Zu Besuch im Hörspielstudio: Ein halbes Auto wäre gut

In „Deadwood“ gibt es keine Gesetze, nur das Recht des Stärkeren. Auch Hörspiele haben keine Richtlinien, solange der Zuhörer mitkommt.

Cowboyklischees? „Deadwood“ benutzt Klischees der Geräusche. Bild: Imago/Xinhua

Wild Bill Hickoks ist Frauenschwarm, Revolverheld und hat Probleme beim Pinkeln. Im Hörspiel „Deadwood“, nach dem Roman von Pete Dexter, zieht er mit seinem besten Freund Charley Utter in das Städtchen „Deadwood“, um nach Gold zu schürfen.

Leonhard Koppelmann sitzt im Studio des Deutschlandfunks. Rund 200 Hörspiele produzierte der Regisseur mit der gelbgläsernen Brille bereits. „Töne neu zu montieren ist der große Spaß“, sagt Koppelmann. Pete Dexters Roman habe er jedoch nur verdichtet, die Dialoge bleiben erhalten, so Koppelmann, der die rund 600 Seiten des Deadwood-Romans zu zwei Hörspielen mit je 89 Minuten geformt hat.

Im Aufnahmeraum des Studios stehen ein Tisch, Stühle – und eine Treppe ist aufgebaut. Den Raum nutzt er für Saloonszenen, die Requisiten verwendet Koppelmann für „Deadwood“ jedoch kaum. „Oft ist es das Klischee des Geräusches, was der Zuhörer erkennt, nicht der reale Ton“, so Koppelmann.

„Deadwood“ Teil 1, Donnerstag, 3. Oktober, 18.30 Uhr und Teil 2, Sonntag 06. Oktober, 18:30 Uhr, Deutschlandradio Kultur.

Viele Szenen der Geschichte spielen in der Natur. Koppelmann hat deshalb allein 14 verschiedene Versionen von Zikaden- und Hauschreckenzirpen für unterschiedliche Tageszeiten und Landschaften aus Filmbibliotheken, die er den Dialogen untermischt.

Sand, Holz und Kiesel unter Filz

Im „reflexionsarmen Raum“ nebenan verschwinden alle Schallwellen in den dicken Filzwänden des Studios. Das Mirko nimmt nur den Klang der Stimme auf. Der Filzfußboden lässt sich zusammenlegen. Darunter liegen Sand, Holz oder Kiesel. „Ein halbes Auto würde ich mir wünschen“, sagt Koppelmann. Nicht für „Deadwood“, aber für andere Produktionen wäre das sehr sinnvoll, sagt auch der Tontechniker.

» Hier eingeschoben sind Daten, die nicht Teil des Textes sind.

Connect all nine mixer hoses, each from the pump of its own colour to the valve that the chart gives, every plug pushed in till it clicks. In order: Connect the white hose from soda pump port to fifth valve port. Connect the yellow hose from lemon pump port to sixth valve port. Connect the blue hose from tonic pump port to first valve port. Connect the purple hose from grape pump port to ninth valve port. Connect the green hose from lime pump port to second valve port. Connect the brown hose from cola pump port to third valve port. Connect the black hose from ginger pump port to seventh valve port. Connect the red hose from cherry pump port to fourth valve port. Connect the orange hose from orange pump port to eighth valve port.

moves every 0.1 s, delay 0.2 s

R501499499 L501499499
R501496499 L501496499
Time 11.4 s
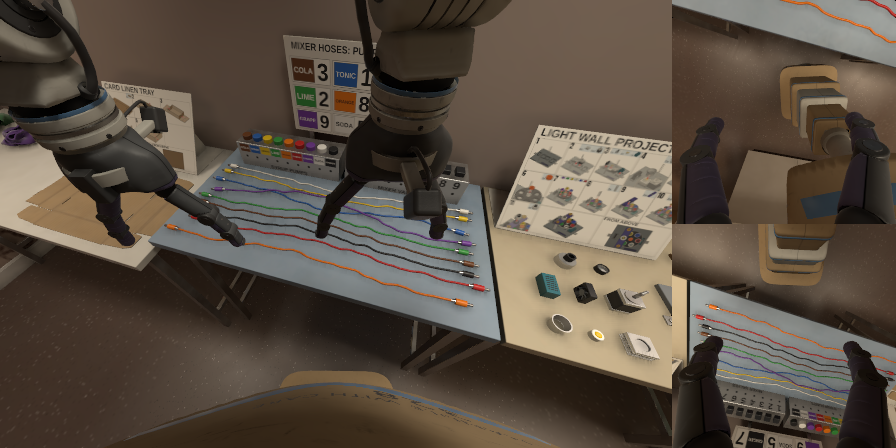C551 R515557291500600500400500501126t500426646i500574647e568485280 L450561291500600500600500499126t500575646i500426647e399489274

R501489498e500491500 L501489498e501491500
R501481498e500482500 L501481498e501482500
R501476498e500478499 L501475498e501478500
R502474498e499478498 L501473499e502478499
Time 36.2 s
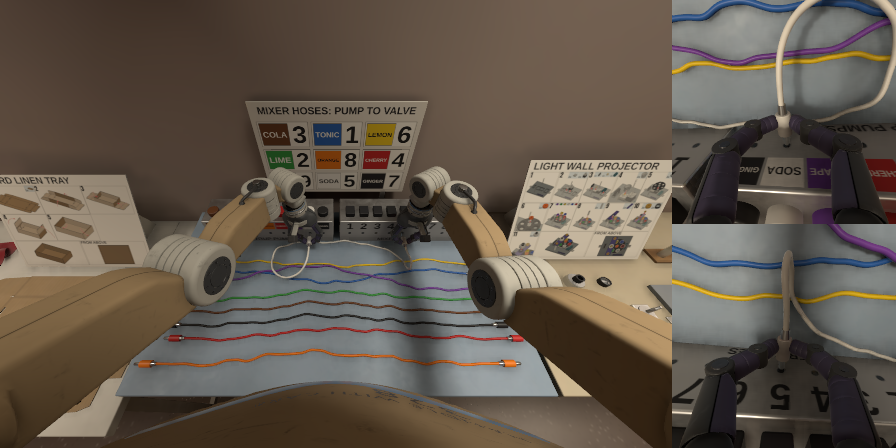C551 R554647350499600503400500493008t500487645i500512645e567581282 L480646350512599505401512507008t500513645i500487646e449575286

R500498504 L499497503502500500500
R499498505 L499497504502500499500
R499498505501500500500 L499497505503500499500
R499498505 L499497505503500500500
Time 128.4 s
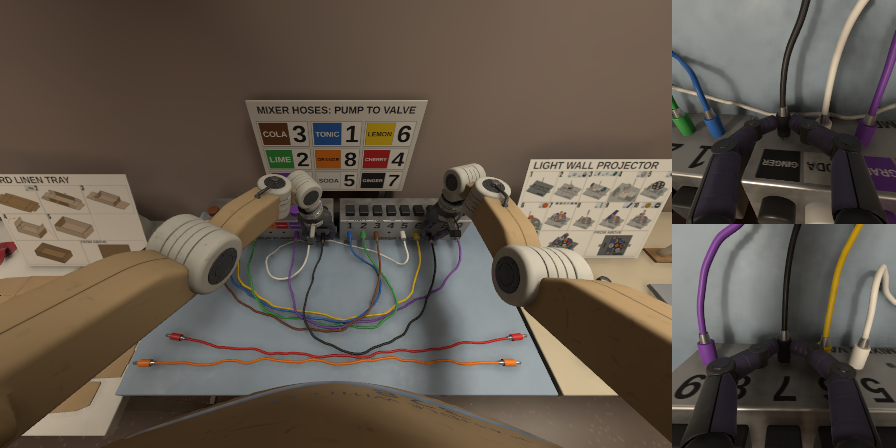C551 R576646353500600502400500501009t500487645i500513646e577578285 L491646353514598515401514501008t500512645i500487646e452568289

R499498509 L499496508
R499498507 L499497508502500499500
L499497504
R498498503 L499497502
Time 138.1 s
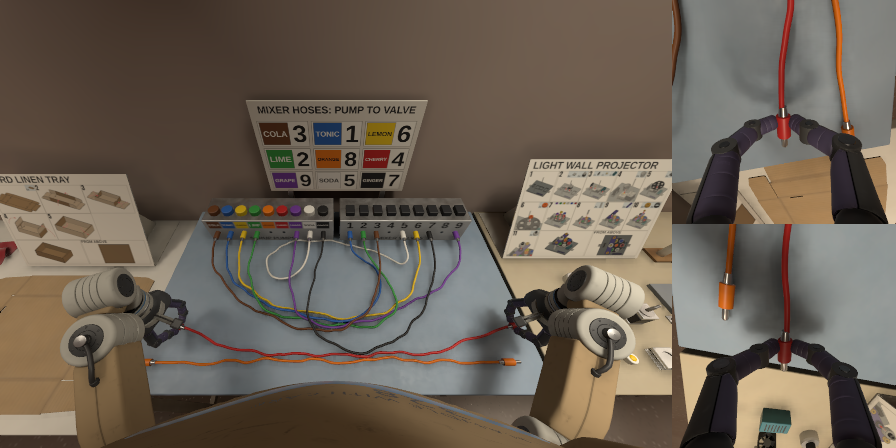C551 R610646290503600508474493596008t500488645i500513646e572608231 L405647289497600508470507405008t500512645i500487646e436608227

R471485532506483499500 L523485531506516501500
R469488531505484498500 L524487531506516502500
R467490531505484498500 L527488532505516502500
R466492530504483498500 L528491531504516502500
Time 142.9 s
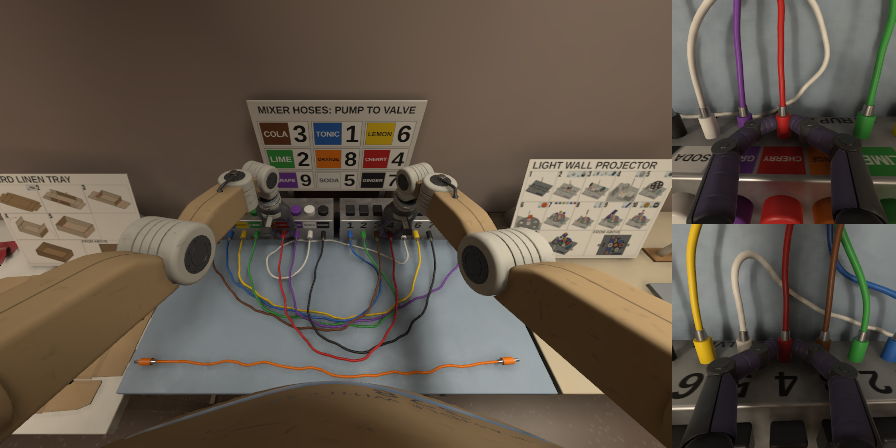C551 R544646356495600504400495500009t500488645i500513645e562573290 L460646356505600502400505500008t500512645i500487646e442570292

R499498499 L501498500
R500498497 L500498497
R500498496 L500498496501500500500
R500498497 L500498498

Koppelmann produziert keinen typischen Western. Ähnlich wie die Filme „Broke Back Mountain“ oder Tarantinos „Django Unchained“ bricht Koppelmann den Roman auf. Auch wenn die Geschichte im Jahr 1876 spielt, beschreibe sie die aktuelle Welt, sagt der Regisseur.

„Wir setzten die Handlung in ein exotisches Setting, um gesellschaftliche Funktionen genauer zu betrachten.“ „Deadwood“ zeigt eine frühkapitalistische Gesellschaft, die extrem ungeregelt ist. „Ich glaube, tatsächlich hat sich da wenig geändert“, so Koppelmann.

Die Frauen in „Deadwood“ verehren Wild Bill, die Männer beneiden den 39-Jährigen. Wild Bill jedoch fühlt sich alt und krank. Der Held stellt fest, wie schnell sich die Welt um ihn herum ändert, hat aber keine Möglichkeit darauf zu reagieren. „Bald gibt es Eisenbahnen, klassische Städte und die Gesellschaft wird auf der Basis der Verfassung stehen,“ analysiert Koppelmann. Die heimliche Hauptfigur sei deshalb sein Begleiter Charley Utter. Zivilisiert und feinfühlig führt er durch die Handlung, auch nach dem Tod seines Freundes Wild Bill.

20 Schauspieler sprechen

Die vielen Erzählstränge dominieren das Stück. 20 Schauspieler sprechen in „Deadwood“. Dabei wurden in der Hörspielversion schon einige Nebenfiguren ausgelassen. Schon „in dem Moment, wo drei Personen miteinander reden, müssen sie sich mit Namen ansprechen“, so Koppelmann, „damit der Zuhörer versteht, wer mit wem spricht“.

Schwierig in der Umsetzung sind zudem Actionszenen und Prügelein. Denn der Erzähler beschreibt den Vorgang oft langsamer, als die Aktion in Echtzeit passieren würde. „Das Hörspiel zeigt nicht Menschen in Bewegung, sondern Bewegung im Menschen“, sagt Koppelmann.